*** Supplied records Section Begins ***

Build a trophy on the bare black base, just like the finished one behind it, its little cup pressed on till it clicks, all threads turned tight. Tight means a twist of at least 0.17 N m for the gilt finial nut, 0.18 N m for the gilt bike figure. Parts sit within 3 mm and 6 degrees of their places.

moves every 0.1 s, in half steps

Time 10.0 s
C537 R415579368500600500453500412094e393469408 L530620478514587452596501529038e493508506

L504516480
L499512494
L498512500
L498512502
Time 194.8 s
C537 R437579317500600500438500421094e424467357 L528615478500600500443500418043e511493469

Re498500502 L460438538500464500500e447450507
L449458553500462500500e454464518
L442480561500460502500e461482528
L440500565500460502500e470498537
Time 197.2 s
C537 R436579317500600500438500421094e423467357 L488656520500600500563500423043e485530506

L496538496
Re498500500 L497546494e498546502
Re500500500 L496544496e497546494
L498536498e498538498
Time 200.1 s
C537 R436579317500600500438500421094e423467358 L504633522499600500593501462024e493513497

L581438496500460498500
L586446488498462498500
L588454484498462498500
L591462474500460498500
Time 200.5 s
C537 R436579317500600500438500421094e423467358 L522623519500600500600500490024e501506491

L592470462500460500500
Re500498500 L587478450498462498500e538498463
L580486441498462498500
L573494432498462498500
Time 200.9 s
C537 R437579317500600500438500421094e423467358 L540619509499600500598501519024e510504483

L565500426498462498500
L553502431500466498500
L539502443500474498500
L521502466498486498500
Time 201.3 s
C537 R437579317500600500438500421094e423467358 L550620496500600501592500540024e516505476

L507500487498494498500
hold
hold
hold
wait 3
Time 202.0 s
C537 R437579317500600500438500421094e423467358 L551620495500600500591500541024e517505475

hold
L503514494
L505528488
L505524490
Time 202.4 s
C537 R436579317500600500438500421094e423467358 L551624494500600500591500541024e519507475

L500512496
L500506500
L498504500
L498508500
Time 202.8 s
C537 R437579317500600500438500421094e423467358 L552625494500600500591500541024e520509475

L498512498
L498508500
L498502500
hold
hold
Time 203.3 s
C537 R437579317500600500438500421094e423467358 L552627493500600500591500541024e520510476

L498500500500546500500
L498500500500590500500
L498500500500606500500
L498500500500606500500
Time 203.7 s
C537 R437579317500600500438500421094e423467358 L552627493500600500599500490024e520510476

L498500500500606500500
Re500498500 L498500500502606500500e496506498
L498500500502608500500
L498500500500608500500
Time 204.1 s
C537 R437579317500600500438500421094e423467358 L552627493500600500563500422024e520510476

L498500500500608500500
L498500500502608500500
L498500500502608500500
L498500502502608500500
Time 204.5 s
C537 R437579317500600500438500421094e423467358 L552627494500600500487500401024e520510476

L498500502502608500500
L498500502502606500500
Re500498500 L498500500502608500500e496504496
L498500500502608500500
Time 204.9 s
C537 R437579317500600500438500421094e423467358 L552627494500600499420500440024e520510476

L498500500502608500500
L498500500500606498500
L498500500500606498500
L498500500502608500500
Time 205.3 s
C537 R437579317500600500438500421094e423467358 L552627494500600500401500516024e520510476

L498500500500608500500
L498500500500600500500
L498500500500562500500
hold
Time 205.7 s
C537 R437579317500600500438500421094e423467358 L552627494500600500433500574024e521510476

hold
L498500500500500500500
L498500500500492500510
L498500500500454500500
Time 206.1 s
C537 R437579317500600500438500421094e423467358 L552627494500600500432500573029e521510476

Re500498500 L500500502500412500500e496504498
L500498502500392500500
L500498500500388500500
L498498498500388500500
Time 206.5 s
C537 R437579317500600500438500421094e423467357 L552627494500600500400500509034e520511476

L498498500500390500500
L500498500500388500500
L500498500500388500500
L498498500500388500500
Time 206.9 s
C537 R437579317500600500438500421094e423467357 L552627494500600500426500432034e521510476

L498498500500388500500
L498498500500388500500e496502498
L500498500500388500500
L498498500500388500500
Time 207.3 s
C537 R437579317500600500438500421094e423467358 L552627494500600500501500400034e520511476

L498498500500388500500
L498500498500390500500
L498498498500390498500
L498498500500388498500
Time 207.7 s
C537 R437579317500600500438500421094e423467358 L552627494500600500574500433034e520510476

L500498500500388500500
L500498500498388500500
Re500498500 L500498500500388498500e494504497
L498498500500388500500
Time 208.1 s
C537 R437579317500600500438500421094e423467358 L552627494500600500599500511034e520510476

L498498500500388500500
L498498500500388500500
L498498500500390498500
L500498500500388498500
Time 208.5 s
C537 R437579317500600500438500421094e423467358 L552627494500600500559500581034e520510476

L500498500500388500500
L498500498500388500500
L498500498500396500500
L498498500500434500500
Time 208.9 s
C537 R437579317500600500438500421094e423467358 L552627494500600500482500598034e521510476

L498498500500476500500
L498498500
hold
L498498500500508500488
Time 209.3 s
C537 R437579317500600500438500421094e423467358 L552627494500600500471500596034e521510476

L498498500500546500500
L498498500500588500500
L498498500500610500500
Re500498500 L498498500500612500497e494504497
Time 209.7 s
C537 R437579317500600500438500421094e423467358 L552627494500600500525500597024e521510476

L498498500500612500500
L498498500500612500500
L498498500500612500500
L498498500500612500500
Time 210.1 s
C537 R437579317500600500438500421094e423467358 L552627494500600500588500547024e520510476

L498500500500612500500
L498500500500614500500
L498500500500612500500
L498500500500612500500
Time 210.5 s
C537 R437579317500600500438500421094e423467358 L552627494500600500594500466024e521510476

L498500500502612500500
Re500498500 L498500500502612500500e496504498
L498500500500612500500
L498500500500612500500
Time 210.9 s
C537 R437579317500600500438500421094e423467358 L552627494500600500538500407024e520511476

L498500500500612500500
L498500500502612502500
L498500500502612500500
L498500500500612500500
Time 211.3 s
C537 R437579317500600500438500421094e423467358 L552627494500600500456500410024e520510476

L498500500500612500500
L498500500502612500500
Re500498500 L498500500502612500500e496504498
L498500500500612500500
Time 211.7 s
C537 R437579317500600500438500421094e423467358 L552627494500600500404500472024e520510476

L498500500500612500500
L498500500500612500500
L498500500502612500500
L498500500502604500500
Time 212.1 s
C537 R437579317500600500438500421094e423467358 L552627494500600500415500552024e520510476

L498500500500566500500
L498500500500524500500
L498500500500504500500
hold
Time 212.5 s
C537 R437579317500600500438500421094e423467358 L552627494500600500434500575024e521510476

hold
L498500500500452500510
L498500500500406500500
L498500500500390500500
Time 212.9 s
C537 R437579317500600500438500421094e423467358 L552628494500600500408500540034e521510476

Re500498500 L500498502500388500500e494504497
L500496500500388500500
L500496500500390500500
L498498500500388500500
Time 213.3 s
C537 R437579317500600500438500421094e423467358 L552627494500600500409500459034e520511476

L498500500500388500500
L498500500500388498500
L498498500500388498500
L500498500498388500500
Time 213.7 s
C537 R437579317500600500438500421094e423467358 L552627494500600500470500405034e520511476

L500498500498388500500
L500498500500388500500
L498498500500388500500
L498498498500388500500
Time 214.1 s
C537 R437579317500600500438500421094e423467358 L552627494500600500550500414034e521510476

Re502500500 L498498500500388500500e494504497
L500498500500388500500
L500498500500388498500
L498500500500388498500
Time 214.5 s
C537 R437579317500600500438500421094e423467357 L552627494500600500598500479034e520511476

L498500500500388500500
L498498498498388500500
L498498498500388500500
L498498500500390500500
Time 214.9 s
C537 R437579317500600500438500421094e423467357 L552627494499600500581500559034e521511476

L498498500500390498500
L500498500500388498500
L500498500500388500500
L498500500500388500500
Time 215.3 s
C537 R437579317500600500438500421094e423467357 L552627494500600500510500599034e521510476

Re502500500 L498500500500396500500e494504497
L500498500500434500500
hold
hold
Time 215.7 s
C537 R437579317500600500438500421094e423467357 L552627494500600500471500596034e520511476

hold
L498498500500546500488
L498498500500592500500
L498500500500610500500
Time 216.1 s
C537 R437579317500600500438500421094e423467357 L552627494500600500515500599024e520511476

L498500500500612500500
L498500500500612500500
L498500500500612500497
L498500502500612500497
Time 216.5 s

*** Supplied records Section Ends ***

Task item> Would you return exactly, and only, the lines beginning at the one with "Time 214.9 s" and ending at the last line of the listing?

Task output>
Time 214.9 s
C537 R437579317500600500438500421094e423467357 L552627494499600500581500559034e521511476

L498498500500390498500
L500498500500388498500
L500498500500388500500
L498500500500388500500
Time 215.3 s
C537 R437579317500600500438500421094e423467357 L552627494500600500510500599034e521510476

Re502500500 L498500500500396500500e494504497
L500498500500434500500
hold
hold
Time 215.7 s
C537 R437579317500600500438500421094e423467357 L552627494500600500471500596034e520511476

hold
L498498500500546500488
L498498500500592500500
L498500500500610500500
Time 216.1 s
C537 R437579317500600500438500421094e423467357 L552627494500600500515500599024e520511476

L498500500500612500500
L498500500500612500500
L498500500500612500497
L498500502500612500497
Time 216.5 s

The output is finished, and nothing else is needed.